Posted on 07/16/2004 7:15:01 AM PDT by NCjim
Former President Jimmy Carter will arrive in Venezuela on Aug. 11 to oversee preparations for a vote on President Hugo Chavez's rule.
Jennifer McCoy, a spokeswoman for the Atlanta-based Carter Center, said Carter would head the center's team of international election observers for the Aug. 15 vote and election preparations.
(Excerpt) Read more at accessnorthga.com ...
Carter is an idiot.
Carter will help keep the dictator in office!!
Here's hoping he gets hold of a bad enchilada. They do eat enchiladas in Venezuela, I presume.
Sure hope he is back by November to help the UN monitor the US elections.
He's much worse than an idiot--he's a menace to the Republic. Try reading "The Real Jimmy Carter" by Hamilton (?--one forget names now and then since I returned the book to the library a while back). It is an eye opening book about the Rotting Peanut, who is shown to be a lying, nasty, potty-mouthed politician (much like all RAT pols) who screwed up virtually everything he touched, sort of a reverse King Midas, but everything Carter touches turned to manure.
Afraid not. They eat a lot of rice and beans and fish, however. The Venezolanos I know are good folks, but the lower classes can be super violent. Caracas is the only city in Latin America where I watched street battles with copter gun ships mowing down the Cuban-backed lefties at the University and spraying those hiding in high-rise apartment houses. Scary bunch! It could easily happen again as Cuba is once again arming and "advising" the leftist admin.
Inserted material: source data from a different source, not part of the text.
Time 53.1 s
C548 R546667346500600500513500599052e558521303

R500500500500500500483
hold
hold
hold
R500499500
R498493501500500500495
Carter is going to play around with the wrong crowd someday, and become toast, as in post.
Jimmy Carter leading a group of election observers.
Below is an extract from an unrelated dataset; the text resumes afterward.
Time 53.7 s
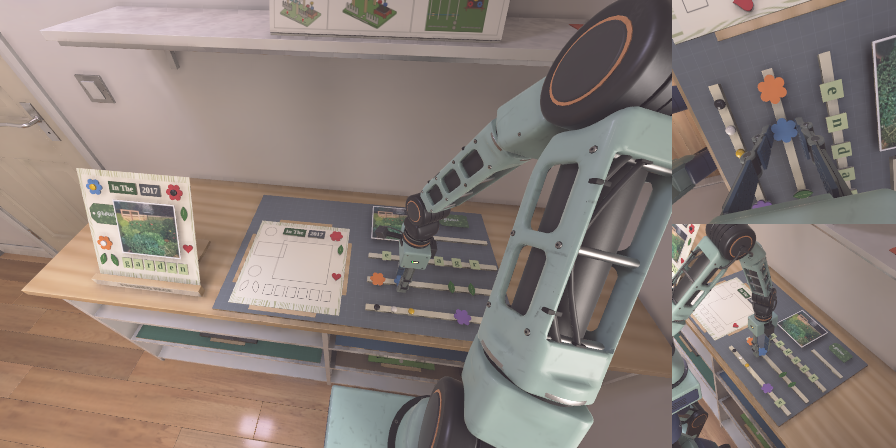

On a business trip in the early 90s, with my IBM clients, I stayed at the swank Tamanaco Hotel in Caracus. There was a coup going on and we had to stay indoors for a few days. The President (I don't remember his name) was flown out by helicopter gunship on the pad behind the hotel.
I want Oliphant she is smarter than Carter.
Are we going to see photos of Carter examining hanging chads?
The Tamanaco was where I always stayed too. From the back patio of the hotel, we watched the battles from a relatively safe viewpoint, but bullets were flying into the high rises just a few blocks away. That's one nervous place! Chile was another as was Argentina.